Most species are medium and large fish, up to a meter long, however, there are also dwarfs (about 10 cm 100 grams) and giants (up to 3 meters, and according to some sources up to 6 m, and weighing more than 450 kg).

The giant grouper Epinephelus lanceolatus, 270 cm long and weighing 400 kg, lives in the tropical waters of the Indian and Pacific Oceans. In the Western Pacific, the grouper Epinephelus itajara is found, 250 cm long and weighing 455 kg. There is evidence that groupers grew so large that they could swallow a swimmer or even a diver. Arthur Clark wrote that while diving off the coast of Sri Lanka, he found himself side by side with a grouper 6.1 m long and 1.2 m thick, which lived in a sunken floating dock. But in order to swallow a diver, a grouper will need a throat that can expand up to 0.61 sq.m.
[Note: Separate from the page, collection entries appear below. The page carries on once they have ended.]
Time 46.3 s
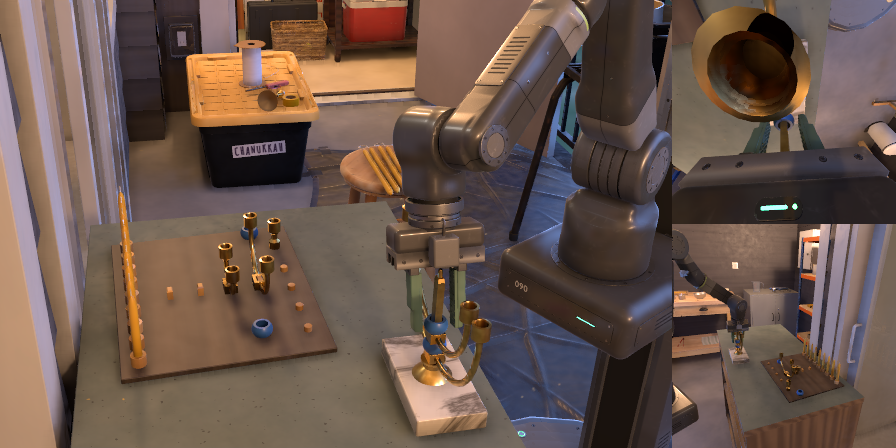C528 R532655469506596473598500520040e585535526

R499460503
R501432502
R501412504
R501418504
Growing up to such large dimensions and having a militant disposition, this fish is not at all "harmless". They are fiercely protective of their territory, and can cause serious injury to those who, in the opinion of the fish, have invaded it.

All representatives of this family are real predators. Serranovye early switch to a predatory lifestyle; young fish 2-3 cm long feed mainly on juvenile fish, while cases of cannibalism are often observed, which is also observed in adults. Usually groupers do not chase their prey in open space, but lie in wait for it in ambush. These are massive fish and their structure does not allow them to swim quickly over long distances. Groupers have a large head and a very wide mouth. Its upper lip is attached to its head with ligaments and skin folds, and when the fish lowers its lower jaw, the mouth takes the form of a tube for sucking prey. They do not have very many teeth, but there are strong crushing plates located inside the pharynx. When a suitable prey appears, the grouper opens its mouth and sucks it in from a distance, along with water, sometimes accompanying this movement with a sharp throw. They feed on small sharks, fish, lobsters, rays, young sea turtles, etc. Groupers also use their mouths to burrow into the ground for shelters under large rocks, while shooting a jet through their gills. The muscles of their gills are so strong that it is almost impossible to get the fish out of its cave when, feeling attacked, it expands its gills, thus blocking itself in the cave.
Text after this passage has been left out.